The strict regulation of dietary Fe absorption and its low bioavailability makes the accumulation of Fe in the body (Fe overload) and chronic toxicity relatively rare. It is most likely caused by the hereditary condition haemochromatosis (see later), a genetic disorder which affects the regulation of Fe absorption. Fe overload is also a potential problem for patients receiving parenteral nutrition, thus bypassing the regulatory systems⁽⁴⁹⁾. Although overload is rare, once excess Fe is in the body the lack of an excretory system makes regulation impossible without medical intervention. The main health implication of excess body Fe is the deposition of large amounts of the mineral into the major organs over time, particularly the liver, heart and pancreas.

Risk modelling for Fe deficiency on a population basis requires the selection of one or two key variables. On an individual basis, however, the picture is extremely complicated with individuals having a long list of potential confounding factors, including dietary patterns, physical activity, Fe status, menstruation, current infections/inflammatory state and genotype. The latter can be extremely influential in determining an individual's risk of deficiency or excess.
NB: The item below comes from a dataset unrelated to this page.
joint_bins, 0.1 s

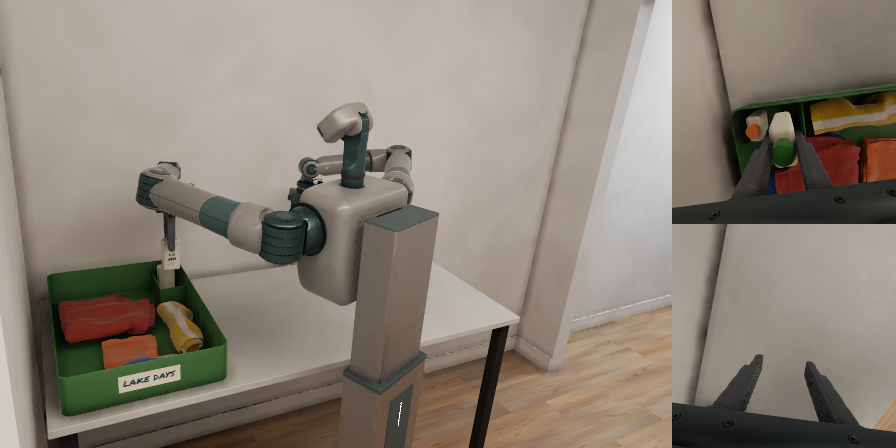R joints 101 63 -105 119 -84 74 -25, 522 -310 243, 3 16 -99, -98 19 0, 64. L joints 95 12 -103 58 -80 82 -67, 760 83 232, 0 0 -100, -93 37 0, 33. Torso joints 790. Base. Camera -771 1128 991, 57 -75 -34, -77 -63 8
In women, the age of menopause is partially heritable⁽Reference Varea, Bernis and Montero⁶⁴⁾ and the extent of menstrual blood loss is highly heritable⁽Reference Rybo and Hallberg⁶⁵⁾. The amount of Fe absorbed from the diet is multi-factorial with a large proportion of intra-individual and inter-individual variation yet to be explained.
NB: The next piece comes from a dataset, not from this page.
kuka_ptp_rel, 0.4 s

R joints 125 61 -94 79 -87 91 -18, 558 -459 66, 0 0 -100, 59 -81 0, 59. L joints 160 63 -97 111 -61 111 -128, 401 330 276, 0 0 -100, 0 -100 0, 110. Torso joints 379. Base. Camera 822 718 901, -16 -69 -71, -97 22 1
There are a number of specific polymorphisms that have already been identified which influence Fe absorption and metabolism. The most widely studied is the HFE-linked haemochromatosis condition in which Fe absorption is not regulated appropriately, leading to Fe overload. The condition is a serious public health problem in some populations as the frequency within European populations is thought to be between 0·2 and 1·0%⁽Reference Janssen and Swinkels^66, Reference Wrede, Hutzler and Bollheimer⁶⁷⁾. However, there is a relatively low penetrance, with some homozygotes for the C282Y gene showing no clinical signs of Fe overload⁽Reference Janssen and Swinkels⁶⁶⁾. The C282Y/C282Y genotype accounts for the majority of cases of Fe overload due to haemochromatosis, although about 25% cases have other genotypes, including 14% with H63D⁽Reference Burke, Imperatore and McDonnell⁶⁸⁾, but what exactly determines the degree of penetrance is not yet established. Heterozygotes do not appear absorb Fe inappropriately⁽Reference Roe, Heath and Oyston⁶⁹⁾ so are not at increased risk of Fe overload. The treatment for haemochromatosis is usually a combination of avoidance of high-Fe foods and, more importantly, a periodic reduction in stores through blood removal. The condition cannot be managed through dietary means alone, and therefore it is not practical to include patients with this particular disorder into risk–benefit analysis on a population level, despite the relatively high occurrence of the polymorphism. Instead, individuals must be treated through specific risk reduction measures.

In conclusion, despite the fact that severe Cu deficiency and overload are fully characterised conditions in the genetic abnormalities of Menkes and Wilson's disease, respectively, the lack of biomarkers in healthy individuals has precluded a robust risk assessment. For Fe, there is no active excretory mechanism and absorptive efficiency is central to the control of homeostasis. This results in fluctuating values for bioavailability, which is also dependent on various dietary factors. Further research is required before a comprehensive model of risk–benefit analysis can be applied to dietary Fe intake. High-priority topics include the development of more robust biomarkers to precisely define status, and markers of function to assess the impact of Fe deficiency and excess, as well as relevant early biomarkers of health. The impact of obesity and effects of genotype on Fe requirements and metabolism, and the implication of high Fe intakes for risk of chronic disease also require further evaluation. Despite an apparent wealth of data on the metabolic consequences of deficiency and excess for both Fe and Cu, in each case there is no adequate approach for modelling risk assessment across the entire deficiency–toxicity range.